Friday, 16 November 2012

Anomalies in Steam Community data

In a recent post I introduced the Steam Community API, and showed how to retrieve gamer data and perform a few simple but fun analyses.

While writing the posting, I came across several problems associated with the data that's returned. If you're thinking about using Steam Community data, it's worth bearing these anomalies in mind because of the impact they'll have on downstream processing and further analysis.

Frustratingly, the quality of the data available through the Steam Community API is quite variable - in particular there are many discrepancies between global achievement data compared to achievement data for individual players. I also came across several global achievement rates that were clearly invalid, and in some cases found that global achievement records for games were totally missing.

The net result: it's hard to trust that the data that's returned. It is still possible to analyze returned data, but you're going to need strong validation, normalization (e.g. of player achievements against a 'gold standard'), and potentially multiple attempts to retrieve equivalent data to ensure what you have is accurate.

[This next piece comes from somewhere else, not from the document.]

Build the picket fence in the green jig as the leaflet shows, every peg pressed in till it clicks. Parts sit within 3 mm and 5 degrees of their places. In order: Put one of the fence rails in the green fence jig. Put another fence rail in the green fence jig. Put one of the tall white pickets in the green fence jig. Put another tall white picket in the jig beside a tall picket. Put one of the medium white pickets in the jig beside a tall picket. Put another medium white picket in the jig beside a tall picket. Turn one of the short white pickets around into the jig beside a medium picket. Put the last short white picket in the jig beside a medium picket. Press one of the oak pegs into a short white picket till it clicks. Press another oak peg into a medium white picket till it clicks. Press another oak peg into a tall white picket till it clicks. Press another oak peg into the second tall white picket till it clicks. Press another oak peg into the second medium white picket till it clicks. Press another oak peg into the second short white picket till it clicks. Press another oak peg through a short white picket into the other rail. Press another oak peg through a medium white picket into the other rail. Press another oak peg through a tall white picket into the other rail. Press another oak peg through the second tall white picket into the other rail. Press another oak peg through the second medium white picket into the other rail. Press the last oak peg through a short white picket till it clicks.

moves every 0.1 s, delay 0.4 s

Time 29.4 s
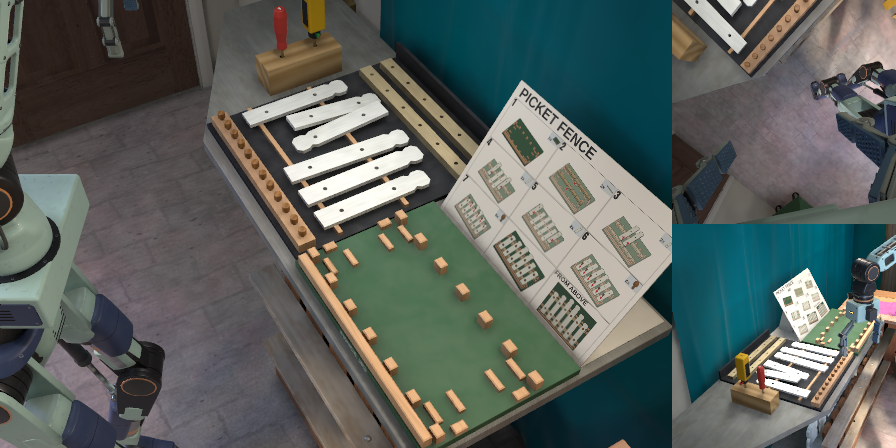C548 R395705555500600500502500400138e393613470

Below, you'll find a (non-exhaustive) list of data quality issues I came across, along with some examples, and a little discussion about the problems they introduced and workarounds I used.

Disclaimer: the issues described here reflect my experience while using the Steam API to retrieve data in bulk, to allow me to analyse data for a large number of gamers. Your experience may differ - if so, please let me know.

"Test" achievements

One of the most obvious problems you might find are spurious achievements associated with games. These include a few that can easily be filtered ("null" or empty names) as well as others that are more problematic - such as many 'test' achievements. For example:

TEST_ACHIEVEMENT
TestAchievement
Achievement_Test

Those readers familiar with the Valve games Portal and Portal 2 will realize why these can't be easily filtered - many valid achievement names include some variation of the word "test", e.g. portal_escape_testchambers.

I only spotted these when querying global achievement statistics, so it's possible that problem may just be a filtering issue on that particular API endpoint.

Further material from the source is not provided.